The first casualty of war is clarity.

Afghan President Hamid Karzai listens to speeches of a family member,unseen, of Afghan civilians who were killed Sunday by a US soldier in Panjwai in Kandahar province at the presidential palace in Kabul, Afghanistan, Friday, March 16, 2012. Afghan President Hamid Karzai lashed out at the United States on Friday, saying he is at the "the end of the rope" because of the lack of U.S. cooperation into a probe of a killing spree allegedly carried out by an American soldier. (AP Photo/Ahmad Jamshid)

March 19, 2012

In the last week alone, Americans have been told definitively that “Afghanistan is ready right now to take all security responsibilities completely” (Afghan President Hamid Karzai); that Afghans will take “full responsibility for security in 2014” (President Barack Obama); that the U.S. and its allies will shift to a support role next year and “won’t be in a combat role after 2014” (British Prime Minister David Cameron); and that U.S. officials are negotiating a “strategic partnership” agreement to allow U.S. troops to continue both supporting Afghan forces and conducting counter-insurgency “night raids” well beyond 2014. All of this after the public was assured just last month that U.S. forces would step back from a “combat role” in Afghanistan as early as mid-2013 (Defense Secretary Leon Panetta). Confused yet?

For war-weary Americans who mostly want to know when the Afghan war is over, the answer apparently depends on what the definition of “is” is.

Americans have tragically relearned the truism that wars are easier to start than to finish, and in part the tortured semantics reflect the difficulty of finding closure in a conflict as complex and long-running as Operation Enduring Freedom. Government officials are often speaking simultaneously to different audiences, trying to convey often contradictory messages of urgency and steadfastness (“The war is ending yet we remain committed.”)  Officials also understandably want to leave enough rhetorical wiggle room to accommodate setbacks and the inevitable “unknown unknowns” of war, without being hoisted on the petards of their previous statements by the media.

 

Thus the slight semantic separation between “lead” and “full” is wide enough to drive an entire year of military operations through. As in, the current goal is for NATO to transfer the “lead” in operations to Afghan security forces in all provinces by the end of 2013. At their press conference last week Obama and Cameron stressed, however, that both nations remain committed to the “Lisbon Declaration,” which calls on Afghan forces to assume “full” responsibility for security across the whole of Afghanistan by the end of 2014.

Because no specific guidelines exist for the division of labor between “leading” versus  “supporting” operations, there is no way to know the exact level of effort for allied troops as Afghan forces transition from “leading” all security operations by the end of 2013, and assuming full responsibility for security twelve months later. “Full responsibility” is also semantically ambiguous, as U.S. military officials concede that Afghan security forces will require significant U.S. and allied enablers such as airpower, logistics, command-and-control, and intelligence capabilities long after 2014.

Exactly where on the continuum between “leading” and “supporting” security operations do NATO troops cease to fulfill a “combat role”? Also unclear.  Secretary of Defense Leon Panetta got temporarily lost in that haziness early last month, when he made news by telling reporters that U.S. forces would step back from a combat role in Afghanistan as early as mid-2013, well over a year before the December 2014 deadline for most U.S. and allied troops to exit Afghanistan.
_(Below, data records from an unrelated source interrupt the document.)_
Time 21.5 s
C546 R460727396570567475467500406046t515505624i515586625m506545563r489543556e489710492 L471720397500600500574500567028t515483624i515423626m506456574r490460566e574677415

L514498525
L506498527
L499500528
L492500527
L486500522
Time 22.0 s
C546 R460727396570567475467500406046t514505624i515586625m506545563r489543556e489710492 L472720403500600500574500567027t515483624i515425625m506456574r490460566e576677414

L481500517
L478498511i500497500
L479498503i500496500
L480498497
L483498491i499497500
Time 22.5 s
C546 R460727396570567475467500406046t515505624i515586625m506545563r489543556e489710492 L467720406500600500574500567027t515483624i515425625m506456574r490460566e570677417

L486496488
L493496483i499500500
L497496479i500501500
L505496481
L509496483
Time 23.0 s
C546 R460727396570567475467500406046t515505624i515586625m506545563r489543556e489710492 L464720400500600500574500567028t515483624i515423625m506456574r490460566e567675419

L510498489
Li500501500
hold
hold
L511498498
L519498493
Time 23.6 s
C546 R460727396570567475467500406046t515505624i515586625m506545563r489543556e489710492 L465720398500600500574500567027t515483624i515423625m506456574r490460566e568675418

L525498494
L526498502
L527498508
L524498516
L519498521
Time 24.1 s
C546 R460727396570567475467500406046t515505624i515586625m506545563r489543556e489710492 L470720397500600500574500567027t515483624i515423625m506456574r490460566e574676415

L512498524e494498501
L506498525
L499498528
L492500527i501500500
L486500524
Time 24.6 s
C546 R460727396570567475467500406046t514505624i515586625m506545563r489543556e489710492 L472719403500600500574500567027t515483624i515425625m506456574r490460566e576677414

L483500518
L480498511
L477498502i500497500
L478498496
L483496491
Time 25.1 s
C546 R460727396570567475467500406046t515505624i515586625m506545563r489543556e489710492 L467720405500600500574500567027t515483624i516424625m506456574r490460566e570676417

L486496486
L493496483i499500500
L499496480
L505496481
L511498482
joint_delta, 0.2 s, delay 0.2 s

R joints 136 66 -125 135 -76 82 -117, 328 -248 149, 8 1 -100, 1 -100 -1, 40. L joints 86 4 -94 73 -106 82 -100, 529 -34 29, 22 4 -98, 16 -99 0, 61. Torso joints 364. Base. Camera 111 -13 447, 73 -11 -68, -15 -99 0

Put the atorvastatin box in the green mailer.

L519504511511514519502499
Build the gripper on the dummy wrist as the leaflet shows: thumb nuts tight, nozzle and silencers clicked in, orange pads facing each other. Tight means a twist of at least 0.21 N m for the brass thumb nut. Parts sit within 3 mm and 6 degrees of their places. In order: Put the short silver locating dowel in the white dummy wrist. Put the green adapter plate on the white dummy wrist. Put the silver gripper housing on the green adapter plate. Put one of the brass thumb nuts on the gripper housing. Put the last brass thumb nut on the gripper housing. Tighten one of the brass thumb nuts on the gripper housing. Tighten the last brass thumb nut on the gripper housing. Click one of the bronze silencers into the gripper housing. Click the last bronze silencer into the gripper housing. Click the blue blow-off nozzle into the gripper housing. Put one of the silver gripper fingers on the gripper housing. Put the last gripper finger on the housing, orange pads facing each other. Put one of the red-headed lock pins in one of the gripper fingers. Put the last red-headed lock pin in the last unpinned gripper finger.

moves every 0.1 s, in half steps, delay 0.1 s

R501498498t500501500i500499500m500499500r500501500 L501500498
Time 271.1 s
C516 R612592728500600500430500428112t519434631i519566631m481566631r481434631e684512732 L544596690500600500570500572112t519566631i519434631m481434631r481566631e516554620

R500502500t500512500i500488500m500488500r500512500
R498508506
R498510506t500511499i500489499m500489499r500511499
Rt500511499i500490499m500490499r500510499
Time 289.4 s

When pressed on what that meant, Panetta stressed that it didn’t imply an end to fighting or, well, combat. “It doesn’t mean we’re not going to be combat ready; we will be, because we always have to be in order to defend ourselves.”

U.S. officials are also insisting in talks on a strategic partnership agreement that residual U.S. military forces in Afghanistan post-2014 be allowed to continue “night raids” against Taliban leaders and terrorists. Parse that however you like – and perhaps there’s a super-secret exemption for special operations forces – but such missions would seem to satisfy the generally accepted definition of “combat.”

The number of U.S. and allied troops it will require to partner with Afghan security forces as they assume the operational lead by the end of 2013, and to support them even after they’ve achieved “full responsibility” for security by the end of 2014, also seems elastic.  As it stands now, the United States will have approximately 68,000 troops in Afghanistan after September, and last week President Obama said that the the upcoming NATO summit in May will determine the “next phase of transition.” The administration is reportedly considering pulling an additional 20,000 troops out by the summer of 2013, but that is only one of a number of options under review. Meanwhile, France and Britain have signaled that they may accelerate the transition of their own forces from a lead to a non-combat supporting role in anticipation of an earlier than expected exit, though they remain steadfast in their commitment to Afghanistan’s security.

What all that means in terms ending the Afghan war is not altogether clear. And that’s exactly the point.